Most recently, in April, it detailed how its merchants would be able to now syndicate their catalog data to both OpenAI and Google Gemini through the enterprise service Feedonomics Agentic Catalog Exports (ACE).
In addition, the company endorsed Google’s Universal Commerce Protocol (UCP), an open-source standard for agents and systems to communicate, in January.
Commerce.com’s work with PayPal
Ahead of its Q1 earnings results, Commerce.com announced a new embedded payments solution with PayPal for merchants in the U.S. The payment processing option, BigCommerce Payments by PayPal, also includes a dashboard for managing finances, flexible payment options including PayPal, Venmo, Apple Pay and Google Pay.
“Payments are a critical part of the customer journey, but they’ve often been fragmented across systems,” Hess said. “With BigCommerce Payments built with PayPal, we’re giving merchants a more unified and streamlined way to manage their business, while offering the flexibility and trusted performance merchants need to grow.”
In addition, Commerce.com supports the integration of PayPal’s Store Sync offering in BigCommerce’s App Marketplace and Channel Manager.
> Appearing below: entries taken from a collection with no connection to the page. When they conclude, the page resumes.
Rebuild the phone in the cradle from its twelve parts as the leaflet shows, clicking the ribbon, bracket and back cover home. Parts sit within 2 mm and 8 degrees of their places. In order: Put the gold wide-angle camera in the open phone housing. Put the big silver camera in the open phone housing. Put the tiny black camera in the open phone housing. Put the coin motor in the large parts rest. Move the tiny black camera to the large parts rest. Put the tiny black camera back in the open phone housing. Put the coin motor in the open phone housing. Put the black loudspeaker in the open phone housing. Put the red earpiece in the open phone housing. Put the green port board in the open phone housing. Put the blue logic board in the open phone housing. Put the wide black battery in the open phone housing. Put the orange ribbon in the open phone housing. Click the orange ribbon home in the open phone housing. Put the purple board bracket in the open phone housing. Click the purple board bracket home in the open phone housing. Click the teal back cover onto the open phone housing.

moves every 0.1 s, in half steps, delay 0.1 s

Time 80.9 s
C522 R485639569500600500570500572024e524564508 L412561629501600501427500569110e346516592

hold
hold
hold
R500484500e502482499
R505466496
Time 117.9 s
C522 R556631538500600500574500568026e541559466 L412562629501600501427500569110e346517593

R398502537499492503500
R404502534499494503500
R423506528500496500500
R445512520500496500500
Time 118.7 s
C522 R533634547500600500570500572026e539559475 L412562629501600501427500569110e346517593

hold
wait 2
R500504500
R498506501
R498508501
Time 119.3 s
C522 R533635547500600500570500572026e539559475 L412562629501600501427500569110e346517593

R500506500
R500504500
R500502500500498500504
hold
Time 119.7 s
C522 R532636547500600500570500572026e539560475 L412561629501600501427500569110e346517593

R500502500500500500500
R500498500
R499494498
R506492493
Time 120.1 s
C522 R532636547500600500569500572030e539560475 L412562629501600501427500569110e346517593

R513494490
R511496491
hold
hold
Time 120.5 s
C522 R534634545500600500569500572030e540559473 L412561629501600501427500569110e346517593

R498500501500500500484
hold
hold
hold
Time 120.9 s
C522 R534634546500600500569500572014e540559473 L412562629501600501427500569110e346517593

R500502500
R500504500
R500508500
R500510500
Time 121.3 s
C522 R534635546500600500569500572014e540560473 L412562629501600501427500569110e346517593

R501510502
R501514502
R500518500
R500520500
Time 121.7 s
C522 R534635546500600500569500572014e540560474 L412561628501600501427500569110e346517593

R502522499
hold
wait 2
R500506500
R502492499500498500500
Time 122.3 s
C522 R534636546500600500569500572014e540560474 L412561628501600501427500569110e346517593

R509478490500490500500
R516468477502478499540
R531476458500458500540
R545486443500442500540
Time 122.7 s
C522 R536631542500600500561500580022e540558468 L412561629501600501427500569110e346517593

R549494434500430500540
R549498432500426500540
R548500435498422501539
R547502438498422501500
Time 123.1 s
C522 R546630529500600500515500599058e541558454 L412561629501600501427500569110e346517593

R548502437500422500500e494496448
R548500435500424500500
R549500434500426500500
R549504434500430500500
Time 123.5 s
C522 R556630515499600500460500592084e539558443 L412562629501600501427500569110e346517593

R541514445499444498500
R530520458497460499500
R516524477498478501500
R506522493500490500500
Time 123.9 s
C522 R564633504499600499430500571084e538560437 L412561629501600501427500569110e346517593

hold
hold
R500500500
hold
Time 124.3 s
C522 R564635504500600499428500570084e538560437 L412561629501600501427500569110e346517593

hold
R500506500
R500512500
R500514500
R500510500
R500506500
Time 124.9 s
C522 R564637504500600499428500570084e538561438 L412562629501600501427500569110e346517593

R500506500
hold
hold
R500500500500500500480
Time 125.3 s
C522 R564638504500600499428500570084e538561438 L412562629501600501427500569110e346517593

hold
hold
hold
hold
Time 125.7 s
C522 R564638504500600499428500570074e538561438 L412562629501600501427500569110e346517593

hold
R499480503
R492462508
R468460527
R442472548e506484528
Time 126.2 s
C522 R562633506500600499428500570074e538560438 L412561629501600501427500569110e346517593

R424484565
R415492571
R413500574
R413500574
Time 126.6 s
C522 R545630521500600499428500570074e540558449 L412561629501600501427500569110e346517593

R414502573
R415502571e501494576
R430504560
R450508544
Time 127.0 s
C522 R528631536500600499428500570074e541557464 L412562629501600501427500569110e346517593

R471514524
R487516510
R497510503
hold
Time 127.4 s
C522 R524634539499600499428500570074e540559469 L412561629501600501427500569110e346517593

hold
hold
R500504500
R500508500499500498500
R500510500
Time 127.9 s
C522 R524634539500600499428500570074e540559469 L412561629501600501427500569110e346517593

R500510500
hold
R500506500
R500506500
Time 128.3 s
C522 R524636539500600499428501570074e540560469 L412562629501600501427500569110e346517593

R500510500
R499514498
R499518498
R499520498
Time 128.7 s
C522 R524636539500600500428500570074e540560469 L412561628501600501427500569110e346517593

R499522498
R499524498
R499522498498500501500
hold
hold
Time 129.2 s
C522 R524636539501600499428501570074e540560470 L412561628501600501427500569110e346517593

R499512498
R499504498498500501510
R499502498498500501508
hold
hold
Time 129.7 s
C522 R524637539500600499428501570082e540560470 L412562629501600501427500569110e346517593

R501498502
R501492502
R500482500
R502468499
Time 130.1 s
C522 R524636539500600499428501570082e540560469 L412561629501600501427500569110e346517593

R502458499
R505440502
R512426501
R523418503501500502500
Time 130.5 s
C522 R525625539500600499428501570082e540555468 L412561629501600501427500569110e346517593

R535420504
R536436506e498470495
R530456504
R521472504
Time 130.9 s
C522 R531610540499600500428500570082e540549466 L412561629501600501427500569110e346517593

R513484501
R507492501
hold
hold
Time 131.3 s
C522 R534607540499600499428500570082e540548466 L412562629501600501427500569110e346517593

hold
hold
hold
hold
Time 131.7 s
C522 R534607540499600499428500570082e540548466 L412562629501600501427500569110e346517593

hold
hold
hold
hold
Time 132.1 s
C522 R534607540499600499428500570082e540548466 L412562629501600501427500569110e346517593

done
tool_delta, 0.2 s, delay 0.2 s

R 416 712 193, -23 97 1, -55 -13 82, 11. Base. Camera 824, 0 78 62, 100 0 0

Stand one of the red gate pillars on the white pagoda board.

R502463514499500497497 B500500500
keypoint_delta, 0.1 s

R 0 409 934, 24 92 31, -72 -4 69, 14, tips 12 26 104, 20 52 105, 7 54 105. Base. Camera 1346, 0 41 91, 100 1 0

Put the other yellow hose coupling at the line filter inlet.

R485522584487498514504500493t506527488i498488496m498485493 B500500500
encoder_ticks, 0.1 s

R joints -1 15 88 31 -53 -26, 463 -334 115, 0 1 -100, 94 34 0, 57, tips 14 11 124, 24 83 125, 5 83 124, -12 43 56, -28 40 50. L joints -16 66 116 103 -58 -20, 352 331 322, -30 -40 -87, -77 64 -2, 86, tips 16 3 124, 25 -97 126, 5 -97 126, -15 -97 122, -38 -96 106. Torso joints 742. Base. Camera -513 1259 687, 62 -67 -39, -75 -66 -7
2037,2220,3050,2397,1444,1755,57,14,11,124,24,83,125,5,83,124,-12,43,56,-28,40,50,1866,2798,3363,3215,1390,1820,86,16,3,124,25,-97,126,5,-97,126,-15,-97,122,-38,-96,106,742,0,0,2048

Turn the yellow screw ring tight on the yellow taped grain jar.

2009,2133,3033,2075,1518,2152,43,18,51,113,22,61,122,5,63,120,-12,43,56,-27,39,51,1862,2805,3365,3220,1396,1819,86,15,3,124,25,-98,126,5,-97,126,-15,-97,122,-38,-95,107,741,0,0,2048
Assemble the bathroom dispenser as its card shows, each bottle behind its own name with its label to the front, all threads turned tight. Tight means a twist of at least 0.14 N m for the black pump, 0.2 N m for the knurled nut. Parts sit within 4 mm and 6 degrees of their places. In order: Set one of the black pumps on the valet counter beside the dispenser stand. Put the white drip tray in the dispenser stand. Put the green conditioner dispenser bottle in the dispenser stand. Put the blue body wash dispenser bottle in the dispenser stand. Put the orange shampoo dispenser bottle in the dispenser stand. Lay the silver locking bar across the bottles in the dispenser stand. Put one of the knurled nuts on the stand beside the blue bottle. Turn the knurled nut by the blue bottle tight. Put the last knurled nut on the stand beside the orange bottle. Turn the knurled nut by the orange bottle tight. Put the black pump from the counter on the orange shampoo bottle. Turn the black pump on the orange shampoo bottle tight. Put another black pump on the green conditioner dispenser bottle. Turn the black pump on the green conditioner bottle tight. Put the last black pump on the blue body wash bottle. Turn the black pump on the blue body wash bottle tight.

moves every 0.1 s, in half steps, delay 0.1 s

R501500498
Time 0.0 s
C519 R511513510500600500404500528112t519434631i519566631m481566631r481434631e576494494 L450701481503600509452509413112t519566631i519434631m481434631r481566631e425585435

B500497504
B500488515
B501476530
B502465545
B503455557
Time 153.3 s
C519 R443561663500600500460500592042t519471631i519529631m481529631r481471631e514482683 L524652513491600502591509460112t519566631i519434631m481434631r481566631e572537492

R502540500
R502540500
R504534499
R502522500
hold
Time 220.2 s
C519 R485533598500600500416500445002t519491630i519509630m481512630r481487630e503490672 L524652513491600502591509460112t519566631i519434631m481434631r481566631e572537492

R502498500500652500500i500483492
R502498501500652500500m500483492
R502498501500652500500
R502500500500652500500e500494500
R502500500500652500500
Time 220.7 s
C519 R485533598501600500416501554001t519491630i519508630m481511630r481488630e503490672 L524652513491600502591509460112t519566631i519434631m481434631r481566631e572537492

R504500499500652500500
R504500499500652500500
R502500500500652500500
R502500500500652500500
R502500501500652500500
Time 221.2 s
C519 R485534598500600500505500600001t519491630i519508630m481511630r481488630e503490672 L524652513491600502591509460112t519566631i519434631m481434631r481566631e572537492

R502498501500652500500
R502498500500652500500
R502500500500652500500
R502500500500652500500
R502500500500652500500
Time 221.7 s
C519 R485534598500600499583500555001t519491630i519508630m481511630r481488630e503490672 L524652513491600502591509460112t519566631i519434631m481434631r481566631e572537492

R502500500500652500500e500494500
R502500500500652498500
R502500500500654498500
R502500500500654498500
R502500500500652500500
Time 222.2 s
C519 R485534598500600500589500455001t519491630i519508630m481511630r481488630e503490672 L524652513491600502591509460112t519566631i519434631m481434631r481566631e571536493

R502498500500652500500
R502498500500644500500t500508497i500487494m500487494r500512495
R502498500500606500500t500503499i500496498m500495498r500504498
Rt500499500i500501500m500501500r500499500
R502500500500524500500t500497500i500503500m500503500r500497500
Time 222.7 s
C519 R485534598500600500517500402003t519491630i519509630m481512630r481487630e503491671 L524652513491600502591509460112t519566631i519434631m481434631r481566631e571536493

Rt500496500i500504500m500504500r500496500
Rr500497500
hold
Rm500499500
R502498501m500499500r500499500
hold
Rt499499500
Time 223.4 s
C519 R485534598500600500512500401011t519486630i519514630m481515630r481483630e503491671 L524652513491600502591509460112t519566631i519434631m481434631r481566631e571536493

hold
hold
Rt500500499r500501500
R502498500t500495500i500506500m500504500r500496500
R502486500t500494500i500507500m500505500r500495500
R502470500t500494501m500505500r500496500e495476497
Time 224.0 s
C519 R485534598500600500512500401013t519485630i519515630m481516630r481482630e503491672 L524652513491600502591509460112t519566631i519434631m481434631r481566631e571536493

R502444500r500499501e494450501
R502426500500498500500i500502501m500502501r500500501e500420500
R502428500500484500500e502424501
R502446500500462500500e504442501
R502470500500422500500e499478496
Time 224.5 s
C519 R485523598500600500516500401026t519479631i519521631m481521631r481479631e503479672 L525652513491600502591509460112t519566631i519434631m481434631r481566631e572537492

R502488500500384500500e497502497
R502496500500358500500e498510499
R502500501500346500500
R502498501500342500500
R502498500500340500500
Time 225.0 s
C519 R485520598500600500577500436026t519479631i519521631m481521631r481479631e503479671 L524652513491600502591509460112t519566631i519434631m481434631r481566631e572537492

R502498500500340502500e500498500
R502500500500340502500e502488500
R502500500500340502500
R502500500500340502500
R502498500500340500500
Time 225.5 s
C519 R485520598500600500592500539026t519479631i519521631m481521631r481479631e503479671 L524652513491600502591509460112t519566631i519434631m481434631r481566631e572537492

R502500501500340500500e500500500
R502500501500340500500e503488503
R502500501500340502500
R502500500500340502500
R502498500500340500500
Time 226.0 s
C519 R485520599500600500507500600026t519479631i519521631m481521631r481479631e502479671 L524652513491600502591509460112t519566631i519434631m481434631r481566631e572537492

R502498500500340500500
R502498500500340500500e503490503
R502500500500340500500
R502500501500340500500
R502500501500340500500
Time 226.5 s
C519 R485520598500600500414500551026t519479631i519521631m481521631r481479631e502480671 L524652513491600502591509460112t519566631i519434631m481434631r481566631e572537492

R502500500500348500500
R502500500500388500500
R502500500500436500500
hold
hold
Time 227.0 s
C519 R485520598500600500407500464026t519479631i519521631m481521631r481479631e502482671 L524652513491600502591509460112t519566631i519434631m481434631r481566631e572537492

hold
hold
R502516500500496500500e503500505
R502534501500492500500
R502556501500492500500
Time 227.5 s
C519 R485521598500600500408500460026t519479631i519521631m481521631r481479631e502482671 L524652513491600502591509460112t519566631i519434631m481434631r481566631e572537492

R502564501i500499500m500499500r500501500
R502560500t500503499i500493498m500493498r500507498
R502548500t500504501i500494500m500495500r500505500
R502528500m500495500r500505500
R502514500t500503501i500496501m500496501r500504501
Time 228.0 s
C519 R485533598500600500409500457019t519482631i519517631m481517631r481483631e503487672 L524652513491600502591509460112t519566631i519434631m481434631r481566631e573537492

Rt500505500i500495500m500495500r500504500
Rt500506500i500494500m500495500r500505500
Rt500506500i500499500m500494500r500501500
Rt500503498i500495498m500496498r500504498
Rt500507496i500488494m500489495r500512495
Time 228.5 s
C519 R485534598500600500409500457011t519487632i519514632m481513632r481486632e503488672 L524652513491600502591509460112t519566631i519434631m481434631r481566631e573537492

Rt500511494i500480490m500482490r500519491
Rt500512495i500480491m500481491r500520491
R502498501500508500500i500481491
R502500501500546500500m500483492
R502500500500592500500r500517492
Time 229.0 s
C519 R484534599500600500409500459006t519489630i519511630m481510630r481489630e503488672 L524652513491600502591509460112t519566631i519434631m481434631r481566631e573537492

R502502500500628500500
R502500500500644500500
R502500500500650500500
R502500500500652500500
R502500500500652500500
The company said the collaboration enables BigCommerce merchants to connect product catalogs, inventory and order management to AI platforms. It named Microsoft Copilot, Meta and Perplexity as examples where merchants could make their products discoverable.
The latest PayPal news followed Commerce.com’s January announcement that it would expand its partnership with Stripe to provide merchants with access to Stripe’s Optimized Checkout Suite. The rollout includes the use of Stripe’s AI-powered fraud prevention tools.